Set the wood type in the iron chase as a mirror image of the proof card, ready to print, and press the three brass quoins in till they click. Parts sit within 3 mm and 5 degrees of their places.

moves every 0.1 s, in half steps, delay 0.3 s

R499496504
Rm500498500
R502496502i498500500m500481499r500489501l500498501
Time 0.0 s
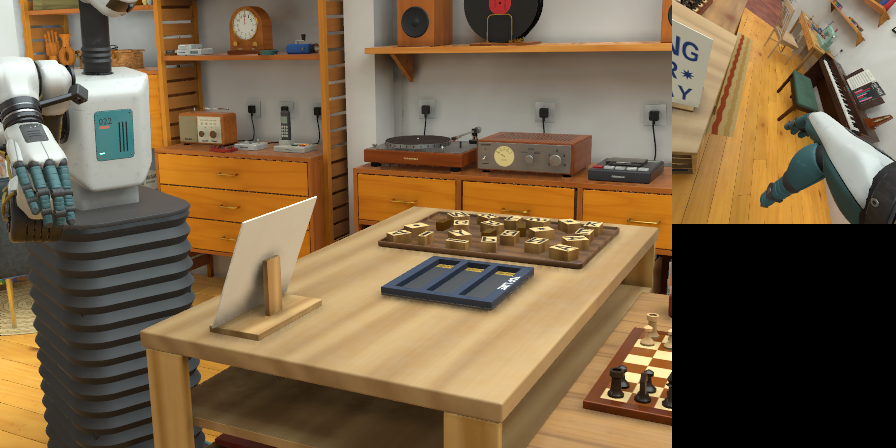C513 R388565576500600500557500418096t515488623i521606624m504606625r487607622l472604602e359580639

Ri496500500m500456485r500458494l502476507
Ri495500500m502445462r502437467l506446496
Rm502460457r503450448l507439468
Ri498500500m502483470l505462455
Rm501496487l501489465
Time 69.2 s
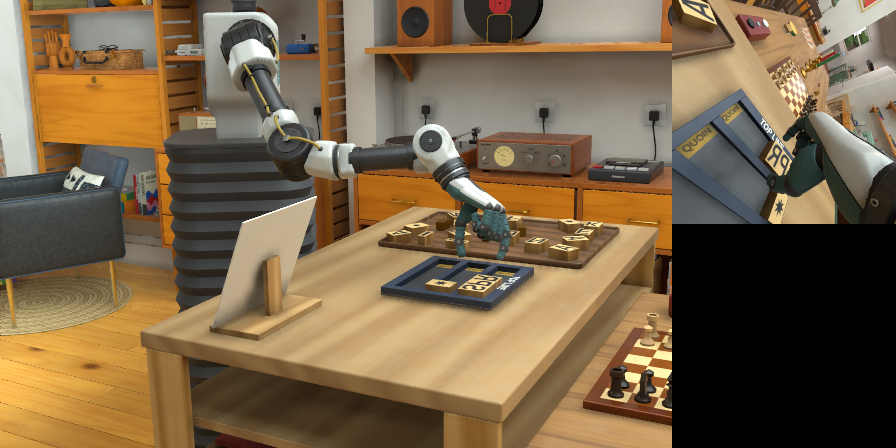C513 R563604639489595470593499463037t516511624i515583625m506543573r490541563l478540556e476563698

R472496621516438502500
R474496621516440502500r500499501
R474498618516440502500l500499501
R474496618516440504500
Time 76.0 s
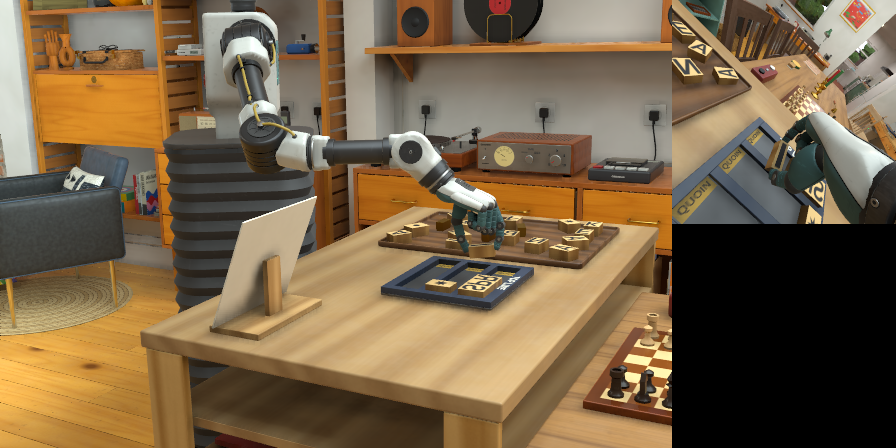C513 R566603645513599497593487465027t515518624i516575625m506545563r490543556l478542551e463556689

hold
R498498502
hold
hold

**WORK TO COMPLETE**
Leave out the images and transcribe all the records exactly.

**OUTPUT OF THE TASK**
Set the wood type in the iron chase as a mirror image of the proof card, ready to print, and press the three brass quoins in till they click. Parts sit within 3 mm and 5 degrees of their places.

moves every 0.1 s, in half steps, delay 0.3 s

R499496504
Rm500498500
R502496502i498500500m500481499r500489501l500498501
Time 0.0 s
C513 R388565576500600500557500418096t515488623i521606624m504606625r487607622l472604602e359580639

Ri496500500m500456485r500458494l502476507
Ri495500500m502445462r502437467l506446496
Rm502460457r503450448l507439468
Ri498500500m502483470l505462455
Rm501496487l501489465
Time 69.2 s
C513 R563604639489595470593499463037t516511624i515583625m506543573r490541563l478540556e476563698

R472496621516438502500
R474496621516440502500r500499501
R474498618516440502500l500499501
R474496618516440504500
Time 76.0 s
C513 R566603645513599497593487465027t515518624i516575625m506545563r490543556l478542551e463556689

hold
R498498502
hold
hold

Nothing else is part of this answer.